Details Category: Grade 8

A.S. Pushkin's novel "The Captain's Daughter"
excerpt from chapter 11 "Rebellious settlement"
"KALMYK TALE"

(Pugachev) I'll tell you a fairy tale that an old Kalmyk woman told me as a child. Once an eagle asked a raven: tell me, raven-bird, why do you live in this world for three hundred years, and I am only thirty-three years old? - Because, father, the raven answered him, that you drink living blood, and I eat carrion. The eagle thought: let's try and we eat the same. Fine. The eagle and the raven flew. Here they saw a fallen horse; went down and sat down. The raven began to peck and praise. The eagle pecked once, pecked again, waved its wing and said to the raven: no, brother raven; than three hundred years to eat carrion, it is better to drink living blood once, and then what God will give! - What is the Kalmyk fairy tale?

(Grinev) - Intricate, - I answered him. - But to live by murder and robbery means for me to peck at carrion.

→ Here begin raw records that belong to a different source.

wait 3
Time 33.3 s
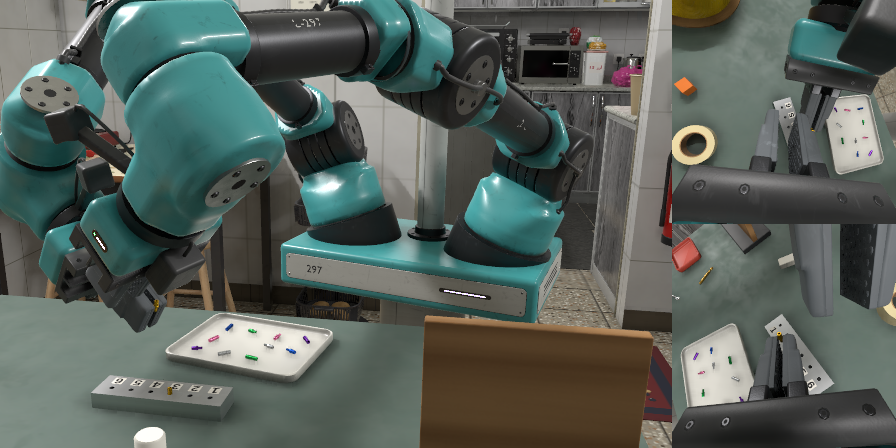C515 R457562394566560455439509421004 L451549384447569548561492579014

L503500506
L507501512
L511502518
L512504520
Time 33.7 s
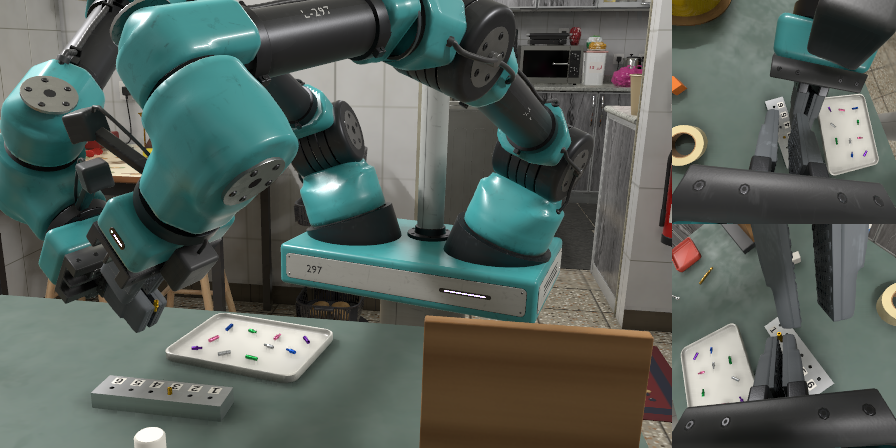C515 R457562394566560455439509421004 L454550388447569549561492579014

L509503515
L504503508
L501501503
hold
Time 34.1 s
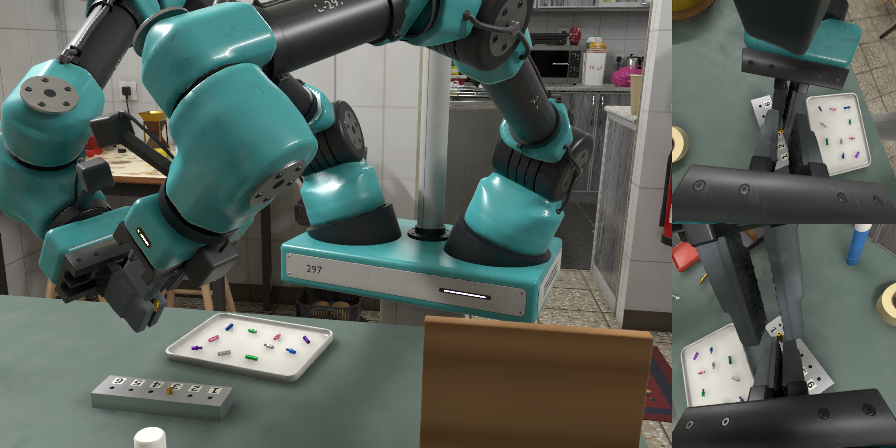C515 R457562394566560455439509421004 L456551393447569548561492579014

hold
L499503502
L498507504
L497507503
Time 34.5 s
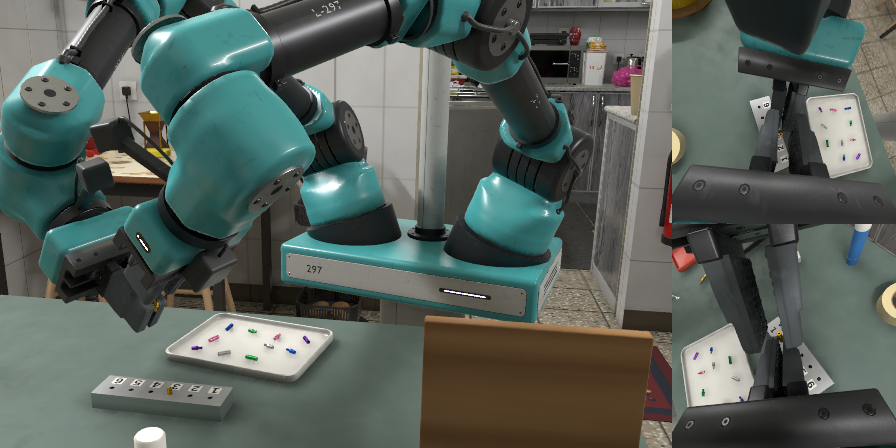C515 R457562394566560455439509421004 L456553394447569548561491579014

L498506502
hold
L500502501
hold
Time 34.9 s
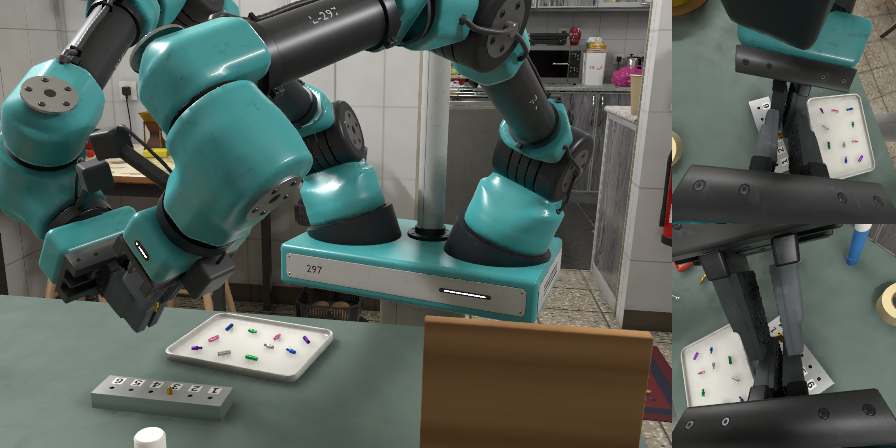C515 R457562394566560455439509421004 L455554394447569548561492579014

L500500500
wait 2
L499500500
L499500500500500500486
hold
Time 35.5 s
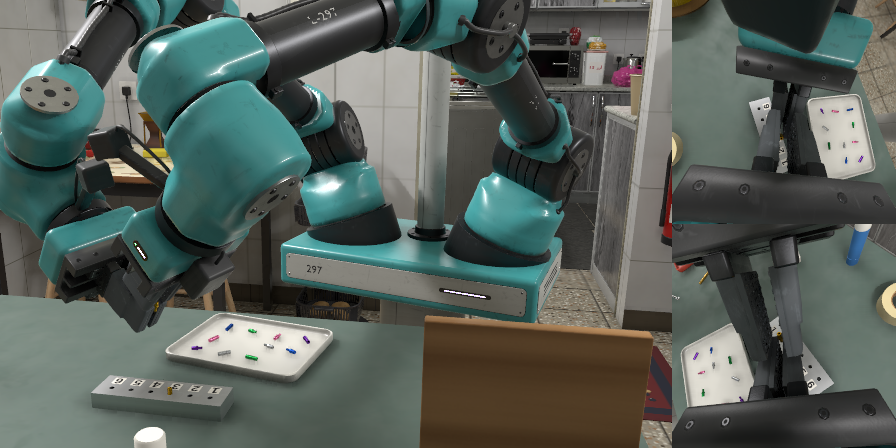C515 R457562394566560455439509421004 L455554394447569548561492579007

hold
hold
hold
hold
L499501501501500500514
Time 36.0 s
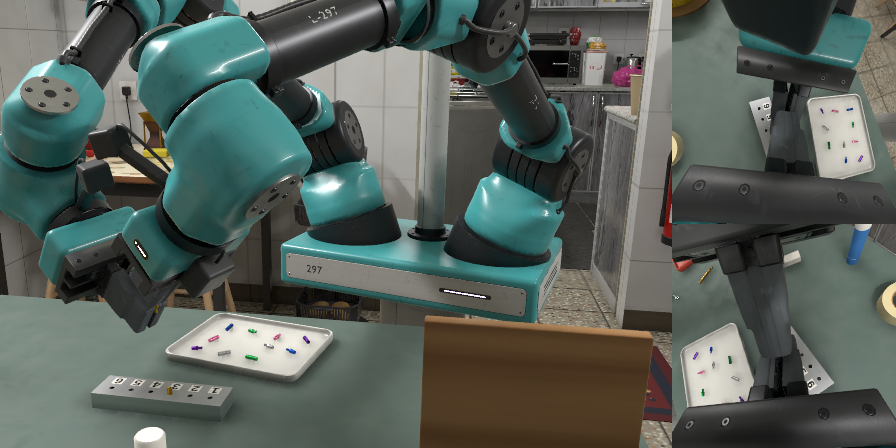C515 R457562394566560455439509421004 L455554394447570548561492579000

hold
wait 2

Pugachev looked at me with surprise and did not answer. Both of us fell silent, each immersed in our own thoughts. The Tatar sang a sad song...

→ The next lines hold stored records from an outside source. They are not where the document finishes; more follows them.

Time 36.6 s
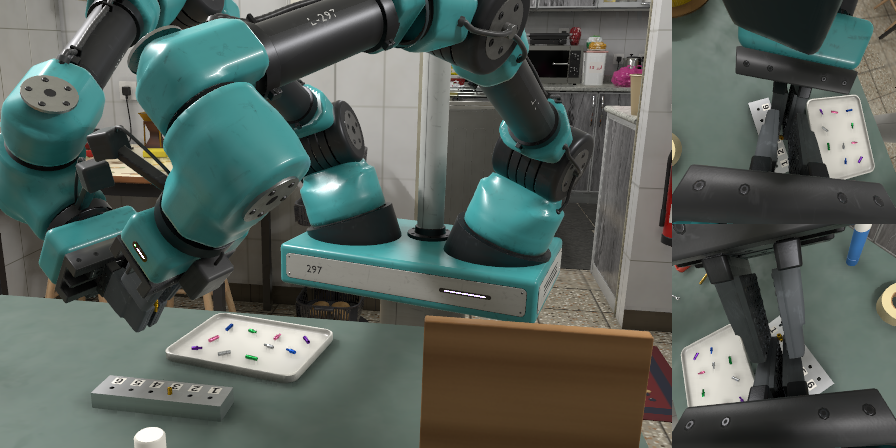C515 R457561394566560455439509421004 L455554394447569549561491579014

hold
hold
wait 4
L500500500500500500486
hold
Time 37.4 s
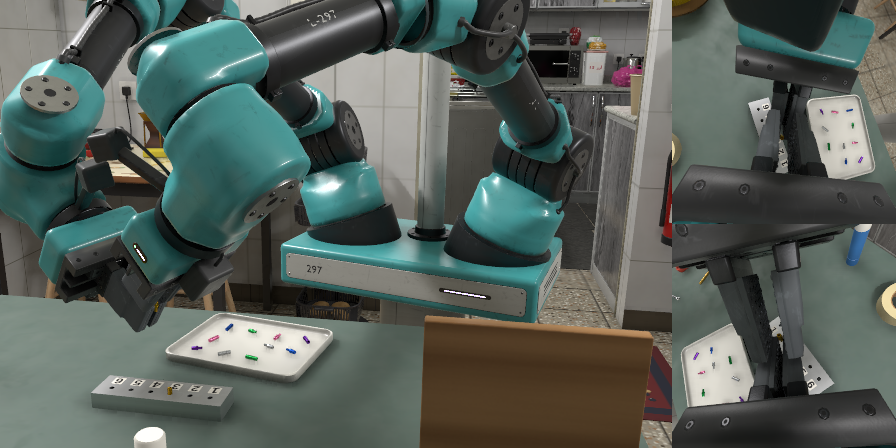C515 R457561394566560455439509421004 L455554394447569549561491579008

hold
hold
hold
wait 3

  1. Translate the text of this parable from figurative language into understandable, simple language.
  2. With which of the heroes of the parable does Pugachev relate himself? Imagine yourself in the place of Pugachev, pick up popular expressions that describe Pugachev's position and arguments in defense of his position.
  3. Imagine yourself in the place of Grinev. What is the meaning of Grinev in his answer to Pugachev? Choose popular expressions that describe Grinev's position and arguments that defend his position.
  4. If you came across this parable on its own (in life, not in a novel), how would you explain it? Find illustrative examples for the position of "eagle" and "crow" by referring to literary works, biographies of famous people, feature films, etc.